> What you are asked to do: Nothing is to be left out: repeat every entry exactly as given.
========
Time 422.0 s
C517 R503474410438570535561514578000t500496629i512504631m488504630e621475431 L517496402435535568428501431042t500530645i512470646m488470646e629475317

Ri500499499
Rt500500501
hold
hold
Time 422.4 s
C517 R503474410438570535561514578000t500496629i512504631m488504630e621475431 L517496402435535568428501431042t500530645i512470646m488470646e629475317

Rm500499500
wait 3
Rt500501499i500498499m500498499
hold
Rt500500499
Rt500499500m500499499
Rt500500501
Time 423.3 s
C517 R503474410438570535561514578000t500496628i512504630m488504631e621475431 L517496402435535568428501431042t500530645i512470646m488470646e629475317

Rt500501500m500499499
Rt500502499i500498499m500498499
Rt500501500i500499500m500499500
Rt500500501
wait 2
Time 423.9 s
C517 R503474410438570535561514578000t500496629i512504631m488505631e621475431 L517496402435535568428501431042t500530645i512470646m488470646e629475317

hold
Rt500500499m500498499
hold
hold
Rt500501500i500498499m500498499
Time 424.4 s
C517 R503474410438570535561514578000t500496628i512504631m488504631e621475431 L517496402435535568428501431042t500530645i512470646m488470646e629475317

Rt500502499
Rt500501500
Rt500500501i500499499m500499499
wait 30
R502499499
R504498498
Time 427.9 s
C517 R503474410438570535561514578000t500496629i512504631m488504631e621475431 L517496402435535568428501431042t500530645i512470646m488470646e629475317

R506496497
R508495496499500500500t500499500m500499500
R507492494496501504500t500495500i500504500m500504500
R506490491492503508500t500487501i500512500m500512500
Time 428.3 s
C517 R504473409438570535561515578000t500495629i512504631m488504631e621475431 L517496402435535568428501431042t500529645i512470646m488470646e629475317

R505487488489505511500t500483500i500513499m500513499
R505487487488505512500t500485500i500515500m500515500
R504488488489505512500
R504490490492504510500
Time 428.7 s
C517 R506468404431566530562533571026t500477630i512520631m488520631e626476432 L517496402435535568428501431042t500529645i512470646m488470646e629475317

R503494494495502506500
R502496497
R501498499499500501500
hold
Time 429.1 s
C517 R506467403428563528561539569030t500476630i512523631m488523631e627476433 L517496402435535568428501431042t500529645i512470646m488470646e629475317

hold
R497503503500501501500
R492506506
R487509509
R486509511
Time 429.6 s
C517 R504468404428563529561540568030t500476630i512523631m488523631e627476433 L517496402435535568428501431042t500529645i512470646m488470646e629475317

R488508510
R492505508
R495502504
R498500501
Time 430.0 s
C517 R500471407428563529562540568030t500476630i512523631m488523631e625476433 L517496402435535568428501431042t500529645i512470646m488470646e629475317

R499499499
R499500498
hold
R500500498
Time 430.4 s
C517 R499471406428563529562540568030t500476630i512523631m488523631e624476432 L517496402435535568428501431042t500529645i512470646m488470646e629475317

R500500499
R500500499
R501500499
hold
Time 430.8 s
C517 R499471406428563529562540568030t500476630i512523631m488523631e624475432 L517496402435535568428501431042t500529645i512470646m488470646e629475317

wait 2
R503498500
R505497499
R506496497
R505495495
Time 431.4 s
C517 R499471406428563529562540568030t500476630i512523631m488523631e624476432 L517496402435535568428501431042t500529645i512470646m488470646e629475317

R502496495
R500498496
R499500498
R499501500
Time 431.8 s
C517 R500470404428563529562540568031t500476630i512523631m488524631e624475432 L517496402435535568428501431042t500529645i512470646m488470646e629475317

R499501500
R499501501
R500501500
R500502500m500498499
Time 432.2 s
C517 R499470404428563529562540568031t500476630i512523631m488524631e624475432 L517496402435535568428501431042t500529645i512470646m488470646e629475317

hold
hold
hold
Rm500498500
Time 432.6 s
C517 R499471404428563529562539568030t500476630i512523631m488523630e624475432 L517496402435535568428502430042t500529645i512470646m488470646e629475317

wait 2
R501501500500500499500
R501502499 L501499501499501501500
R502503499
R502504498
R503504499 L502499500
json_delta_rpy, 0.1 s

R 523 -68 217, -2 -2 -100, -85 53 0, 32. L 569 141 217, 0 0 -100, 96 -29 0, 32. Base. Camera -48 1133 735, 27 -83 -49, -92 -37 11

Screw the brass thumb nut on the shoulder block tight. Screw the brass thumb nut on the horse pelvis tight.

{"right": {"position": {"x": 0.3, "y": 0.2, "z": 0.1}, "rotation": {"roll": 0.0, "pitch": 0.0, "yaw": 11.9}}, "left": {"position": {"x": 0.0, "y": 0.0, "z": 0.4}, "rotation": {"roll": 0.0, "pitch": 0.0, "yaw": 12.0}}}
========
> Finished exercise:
Time 422.0 s
C517 R503474410438570535561514578000t500496629i512504631m488504630e621475431 L517496402435535568428501431042t500530645i512470646m488470646e629475317

Ri500499499
Rt500500501
hold
hold
Time 422.4 s
C517 R503474410438570535561514578000t500496629i512504631m488504630e621475431 L517496402435535568428501431042t500530645i512470646m488470646e629475317

Rm500499500
wait 3
Rt500501499i500498499m500498499
hold
Rt500500499
Rt500499500m500499499
Rt500500501
Time 423.3 s
C517 R503474410438570535561514578000t500496628i512504630m488504631e621475431 L517496402435535568428501431042t500530645i512470646m488470646e629475317

Rt500501500m500499499
Rt500502499i500498499m500498499
Rt500501500i500499500m500499500
Rt500500501
wait 2
Time 423.9 s
C517 R503474410438570535561514578000t500496629i512504631m488505631e621475431 L517496402435535568428501431042t500530645i512470646m488470646e629475317

hold
Rt500500499m500498499
hold
hold
Rt500501500i500498499m500498499
Time 424.4 s
C517 R503474410438570535561514578000t500496628i512504631m488504631e621475431 L517496402435535568428501431042t500530645i512470646m488470646e629475317

Rt500502499
Rt500501500
Rt500500501i500499499m500499499
wait 30
R502499499
R504498498
Time 427.9 s
C517 R503474410438570535561514578000t500496629i512504631m488504631e621475431 L517496402435535568428501431042t500530645i512470646m488470646e629475317

R506496497
R508495496499500500500t500499500m500499500
R507492494496501504500t500495500i500504500m500504500
R506490491492503508500t500487501i500512500m500512500
Time 428.3 s
C517 R504473409438570535561515578000t500495629i512504631m488504631e621475431 L517496402435535568428501431042t500529645i512470646m488470646e629475317

R505487488489505511500t500483500i500513499m500513499
R505487487488505512500t500485500i500515500m500515500
R504488488489505512500
R504490490492504510500
Time 428.7 s
C517 R506468404431566530562533571026t500477630i512520631m488520631e626476432 L517496402435535568428501431042t500529645i512470646m488470646e629475317

R503494494495502506500
R502496497
R501498499499500501500
hold
Time 429.1 s
C517 R506467403428563528561539569030t500476630i512523631m488523631e627476433 L517496402435535568428501431042t500529645i512470646m488470646e629475317

hold
R497503503500501501500
R492506506
R487509509
R486509511
Time 429.6 s
C517 R504468404428563529561540568030t500476630i512523631m488523631e627476433 L517496402435535568428501431042t500529645i512470646m488470646e629475317

R488508510
R492505508
R495502504
R498500501
Time 430.0 s
C517 R500471407428563529562540568030t500476630i512523631m488523631e625476433 L517496402435535568428501431042t500529645i512470646m488470646e629475317

R499499499
R499500498
hold
R500500498
Time 430.4 s
C517 R499471406428563529562540568030t500476630i512523631m488523631e624476432 L517496402435535568428501431042t500529645i512470646m488470646e629475317

R500500499
R500500499
R501500499
hold
Time 430.8 s
C517 R499471406428563529562540568030t500476630i512523631m488523631e624475432 L517496402435535568428501431042t500529645i512470646m488470646e629475317

wait 2
R503498500
R505497499
R506496497
R505495495
Time 431.4 s
C517 R499471406428563529562540568030t500476630i512523631m488523631e624476432 L517496402435535568428501431042t500529645i512470646m488470646e629475317

R502496495
R500498496
R499500498
R499501500
Time 431.8 s
C517 R500470404428563529562540568031t500476630i512523631m488524631e624475432 L517496402435535568428501431042t500529645i512470646m488470646e629475317

R499501500
R499501501
R500501500
R500502500m500498499
Time 432.2 s
C517 R499470404428563529562540568031t500476630i512523631m488524631e624475432 L517496402435535568428501431042t500529645i512470646m488470646e629475317

hold
hold
hold
Rm500498500
Time 432.6 s
C517 R499471404428563529562539568030t500476630i512523631m488523630e624475432 L517496402435535568428502430042t500529645i512470646m488470646e629475317

wait 2
R501501500500500499500
R501502499 L501499501499501501500
R502503499
R502504498
R503504499 L502499500
json_delta_rpy, 0.1 s

R 523 -68 217, -2 -2 -100, -85 53 0, 32. L 569 141 217, 0 0 -100, 96 -29 0, 32. Base. Camera -48 1133 735, 27 -83 -49, -92 -37 11

Screw the brass thumb nut on the shoulder block tight. Screw the brass thumb nut on the horse pelvis tight.

{"right": {"position": {"x": 0.3, "y": 0.2, "z": 0.1}, "rotation": {"roll": 0.0, "pitch": 0.0, "yaw": 11.9}}, "left": {"position": {"x": 0.0, "y": 0.0, "z": 0.4}, "rotation": {"roll": 0.0, "pitch": 0.0, "yaw": 12.0}}}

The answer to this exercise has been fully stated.